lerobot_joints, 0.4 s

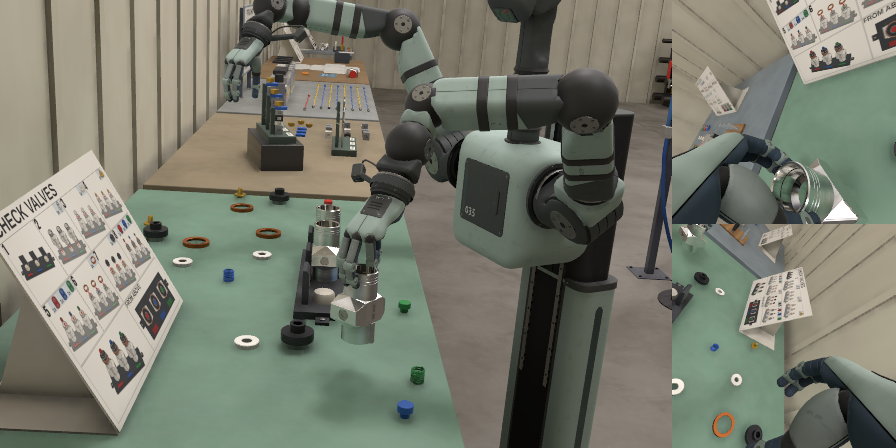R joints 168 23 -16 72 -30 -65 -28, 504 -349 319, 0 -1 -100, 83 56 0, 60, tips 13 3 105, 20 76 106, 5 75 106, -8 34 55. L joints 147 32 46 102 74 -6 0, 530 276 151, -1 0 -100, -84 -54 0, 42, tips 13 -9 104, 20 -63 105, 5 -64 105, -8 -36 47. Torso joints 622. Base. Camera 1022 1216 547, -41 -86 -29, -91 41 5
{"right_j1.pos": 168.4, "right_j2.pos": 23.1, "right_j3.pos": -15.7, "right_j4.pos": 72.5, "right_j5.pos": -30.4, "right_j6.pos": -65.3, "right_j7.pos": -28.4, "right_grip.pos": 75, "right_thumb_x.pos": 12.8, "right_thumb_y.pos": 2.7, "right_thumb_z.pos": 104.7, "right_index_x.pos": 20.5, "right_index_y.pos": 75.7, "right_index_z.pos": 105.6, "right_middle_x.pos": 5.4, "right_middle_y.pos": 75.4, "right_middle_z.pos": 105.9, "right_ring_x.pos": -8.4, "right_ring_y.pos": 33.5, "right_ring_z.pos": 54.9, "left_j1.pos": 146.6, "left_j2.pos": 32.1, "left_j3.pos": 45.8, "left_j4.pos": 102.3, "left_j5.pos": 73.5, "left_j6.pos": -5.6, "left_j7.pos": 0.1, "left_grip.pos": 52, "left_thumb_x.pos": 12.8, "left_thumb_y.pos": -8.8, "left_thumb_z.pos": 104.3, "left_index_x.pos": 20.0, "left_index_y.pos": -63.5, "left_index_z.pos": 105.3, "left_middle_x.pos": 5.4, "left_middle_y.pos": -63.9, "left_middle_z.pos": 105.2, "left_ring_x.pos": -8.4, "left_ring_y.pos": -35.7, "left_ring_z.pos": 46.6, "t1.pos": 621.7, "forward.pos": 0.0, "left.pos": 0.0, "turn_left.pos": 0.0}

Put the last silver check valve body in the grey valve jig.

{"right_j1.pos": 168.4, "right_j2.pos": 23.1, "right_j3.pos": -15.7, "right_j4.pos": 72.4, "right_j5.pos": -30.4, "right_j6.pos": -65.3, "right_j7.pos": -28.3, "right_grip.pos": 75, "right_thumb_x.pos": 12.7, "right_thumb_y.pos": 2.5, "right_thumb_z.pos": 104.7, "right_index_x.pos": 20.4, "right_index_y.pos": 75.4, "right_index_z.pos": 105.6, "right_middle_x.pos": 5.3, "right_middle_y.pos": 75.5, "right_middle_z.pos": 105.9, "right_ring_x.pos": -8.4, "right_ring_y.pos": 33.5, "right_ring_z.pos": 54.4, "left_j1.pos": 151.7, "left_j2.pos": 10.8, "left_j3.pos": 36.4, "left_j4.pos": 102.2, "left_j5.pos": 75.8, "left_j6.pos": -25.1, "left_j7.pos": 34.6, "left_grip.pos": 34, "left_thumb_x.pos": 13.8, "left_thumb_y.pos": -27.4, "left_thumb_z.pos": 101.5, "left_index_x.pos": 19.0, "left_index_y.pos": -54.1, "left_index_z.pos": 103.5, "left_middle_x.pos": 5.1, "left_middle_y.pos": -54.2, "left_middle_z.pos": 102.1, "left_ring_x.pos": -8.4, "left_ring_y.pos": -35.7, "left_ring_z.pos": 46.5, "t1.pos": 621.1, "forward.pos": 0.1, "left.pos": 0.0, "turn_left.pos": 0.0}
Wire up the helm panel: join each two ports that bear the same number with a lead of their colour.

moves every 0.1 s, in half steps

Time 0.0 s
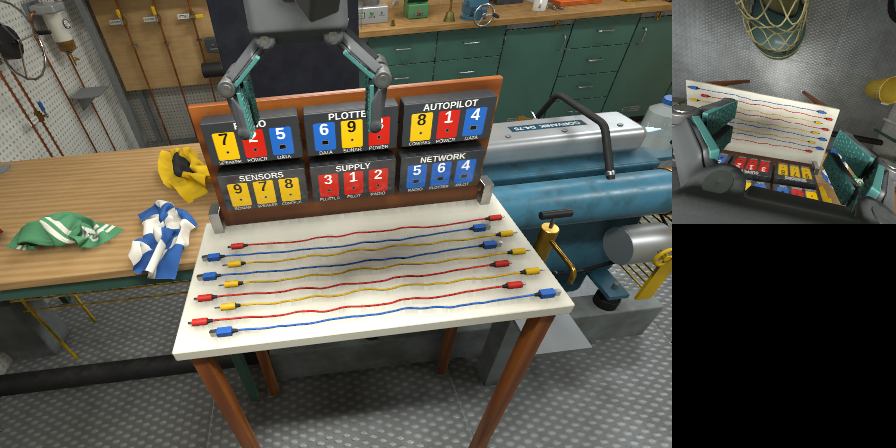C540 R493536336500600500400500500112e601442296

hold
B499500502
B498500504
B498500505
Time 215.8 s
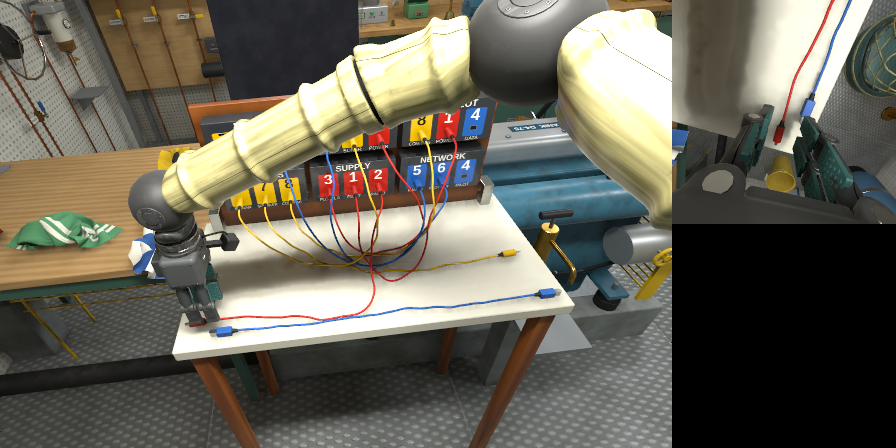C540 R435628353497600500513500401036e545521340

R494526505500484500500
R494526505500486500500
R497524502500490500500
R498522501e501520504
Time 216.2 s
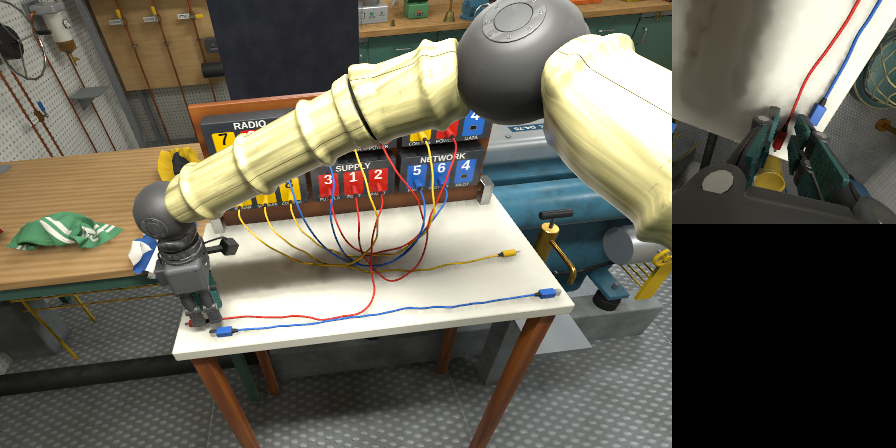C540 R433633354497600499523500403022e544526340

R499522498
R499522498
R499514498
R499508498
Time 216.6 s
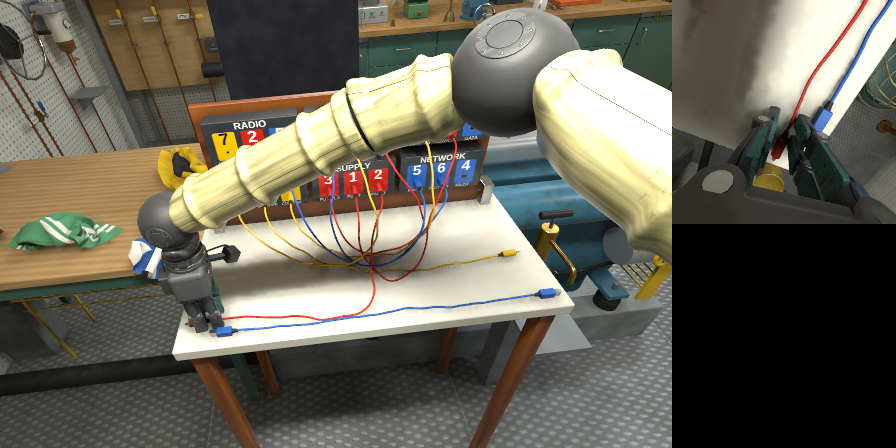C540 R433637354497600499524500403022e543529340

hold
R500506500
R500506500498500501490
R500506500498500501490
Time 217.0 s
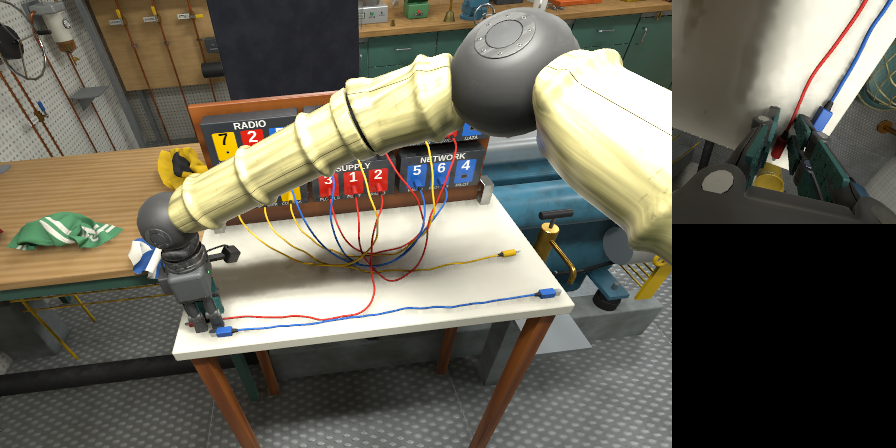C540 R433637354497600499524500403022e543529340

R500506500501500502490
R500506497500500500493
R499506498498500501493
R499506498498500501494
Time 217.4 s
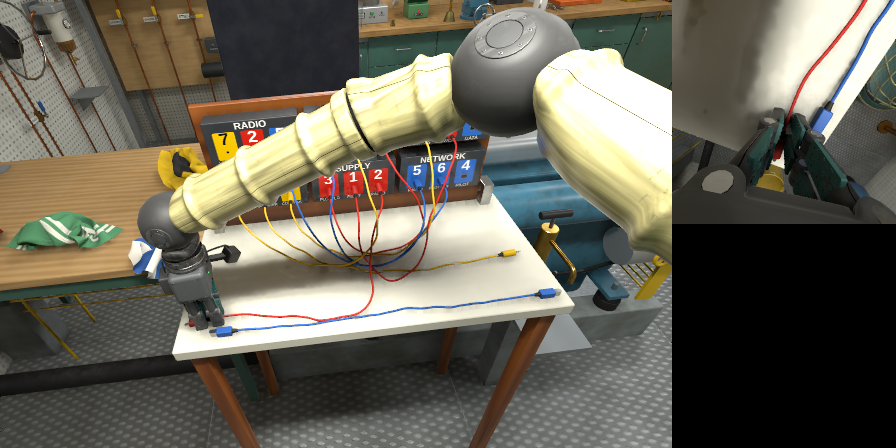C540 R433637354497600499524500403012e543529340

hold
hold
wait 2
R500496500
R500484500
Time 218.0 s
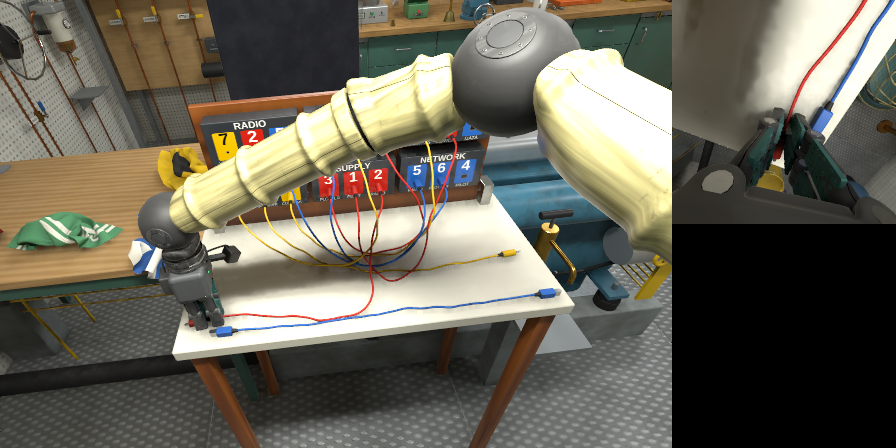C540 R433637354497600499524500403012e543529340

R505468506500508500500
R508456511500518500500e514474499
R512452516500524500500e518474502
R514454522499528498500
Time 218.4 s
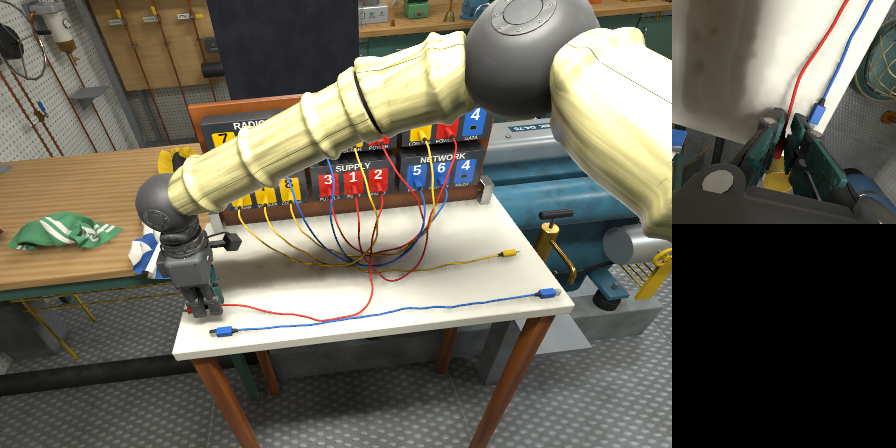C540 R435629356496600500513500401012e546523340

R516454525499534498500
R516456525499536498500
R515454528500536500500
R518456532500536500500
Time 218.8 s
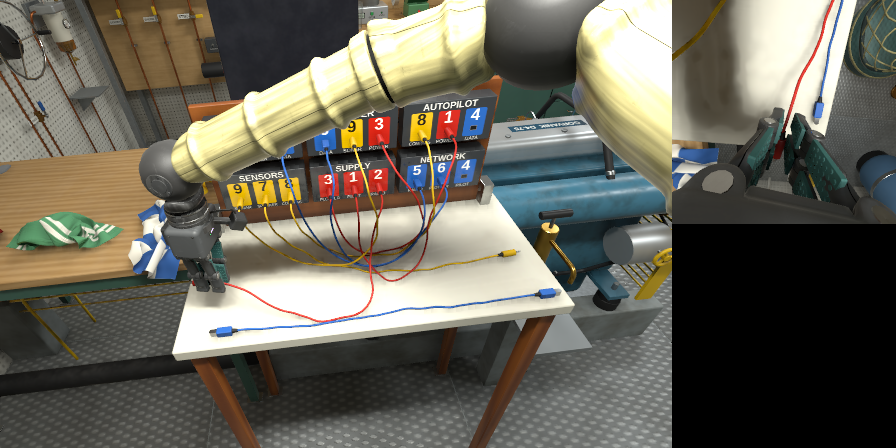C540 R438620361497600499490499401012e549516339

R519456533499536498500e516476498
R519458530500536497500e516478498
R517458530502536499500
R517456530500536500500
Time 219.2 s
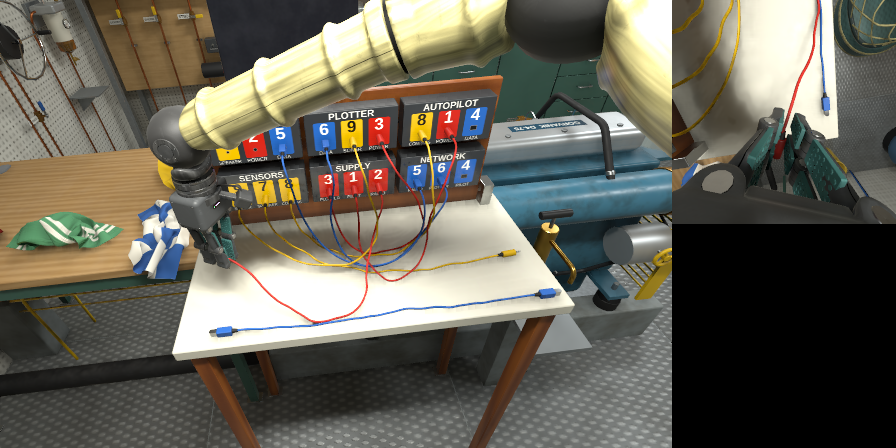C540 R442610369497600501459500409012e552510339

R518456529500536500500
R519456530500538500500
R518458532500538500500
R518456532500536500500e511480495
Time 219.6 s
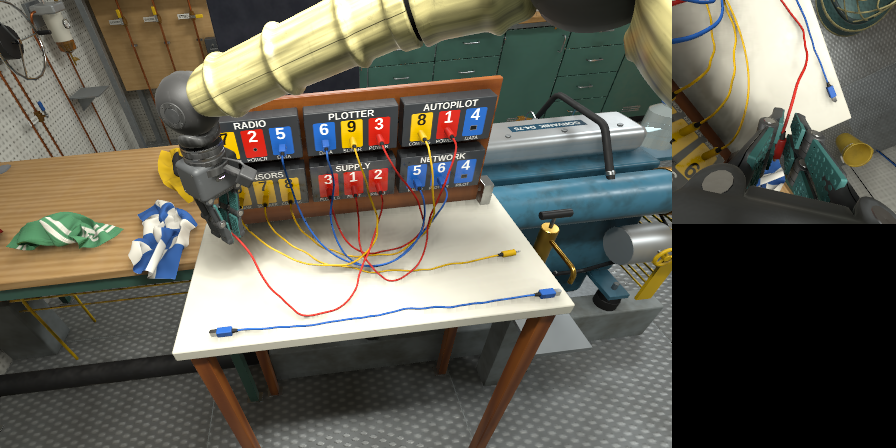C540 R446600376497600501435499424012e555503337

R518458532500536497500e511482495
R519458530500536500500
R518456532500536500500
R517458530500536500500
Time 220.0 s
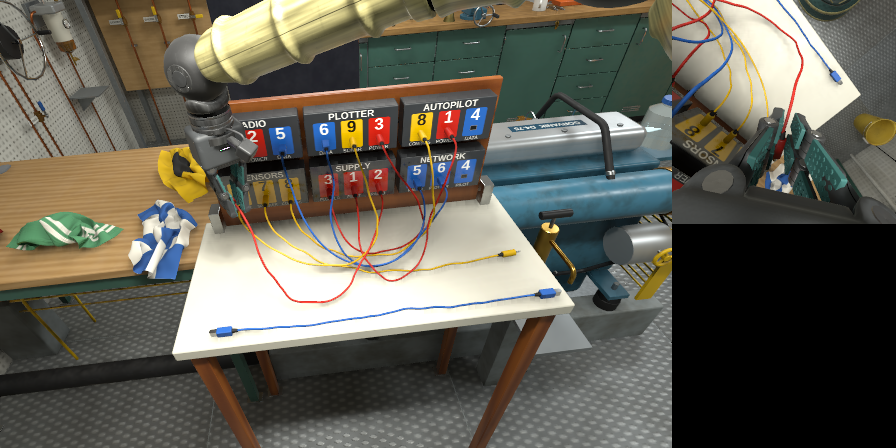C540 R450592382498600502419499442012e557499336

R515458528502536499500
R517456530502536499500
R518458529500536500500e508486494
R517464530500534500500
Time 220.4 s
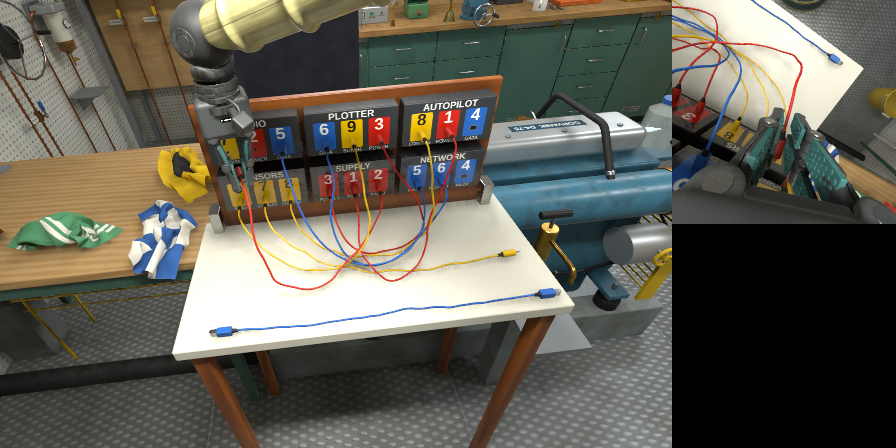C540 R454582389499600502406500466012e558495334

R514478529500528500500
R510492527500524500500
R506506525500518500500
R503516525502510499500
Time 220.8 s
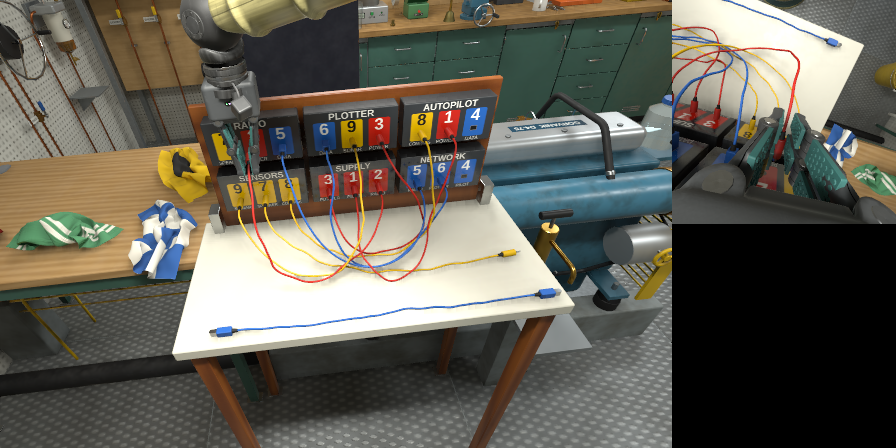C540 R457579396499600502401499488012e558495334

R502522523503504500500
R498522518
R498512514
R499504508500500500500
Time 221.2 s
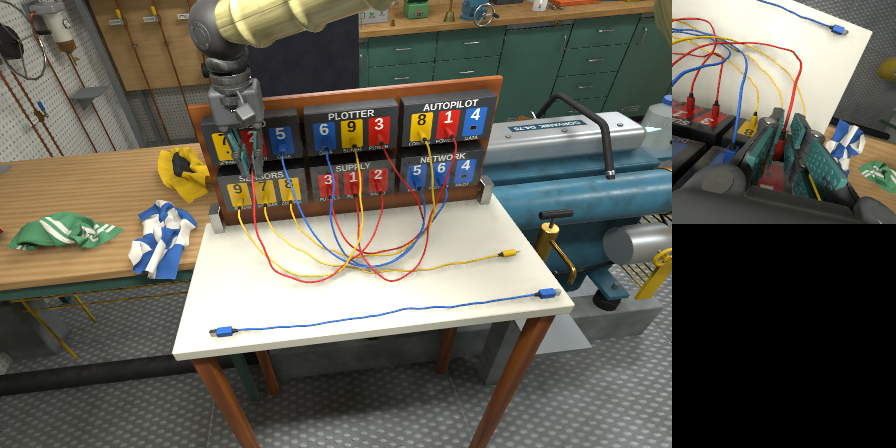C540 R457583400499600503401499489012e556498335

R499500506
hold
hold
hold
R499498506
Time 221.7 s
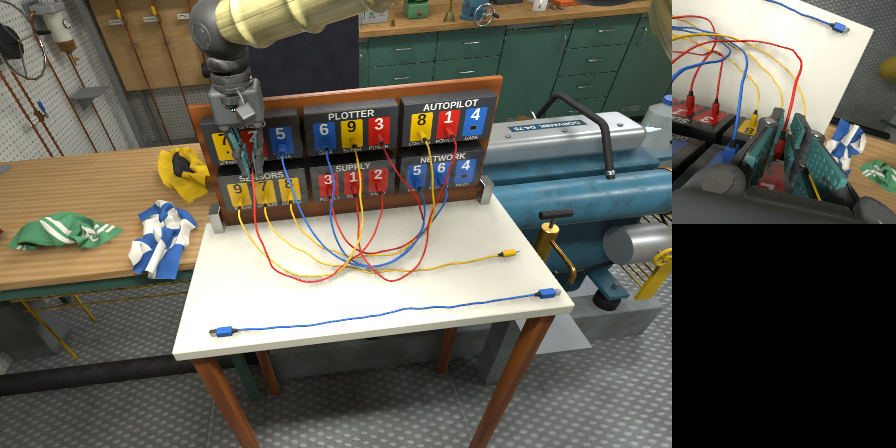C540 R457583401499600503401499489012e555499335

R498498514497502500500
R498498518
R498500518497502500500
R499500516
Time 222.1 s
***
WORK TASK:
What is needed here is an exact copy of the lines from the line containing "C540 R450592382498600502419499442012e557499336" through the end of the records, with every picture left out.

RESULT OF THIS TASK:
C540 R450592382498600502419499442012e557499336

R515458528502536499500
R517456530502536499500
R518458529500536500500e508486494
R517464530500534500500
Time 220.4 s
C540 R454582389499600502406500466012e558495334

R514478529500528500500
R510492527500524500500
R506506525500518500500
R503516525502510499500
Time 220.8 s
C540 R457579396499600502401499488012e558495334

R502522523503504500500
R498522518
R498512514
R499504508500500500500
Time 221.2 s
C540 R457583400499600503401499489012e556498335

R499500506
hold
hold
hold
R499498506
Time 221.7 s
C540 R457583401499600503401499489012e555499335

R498498514497502500500
R498498518
R498500518497502500500
R499500516
Time 222.1 s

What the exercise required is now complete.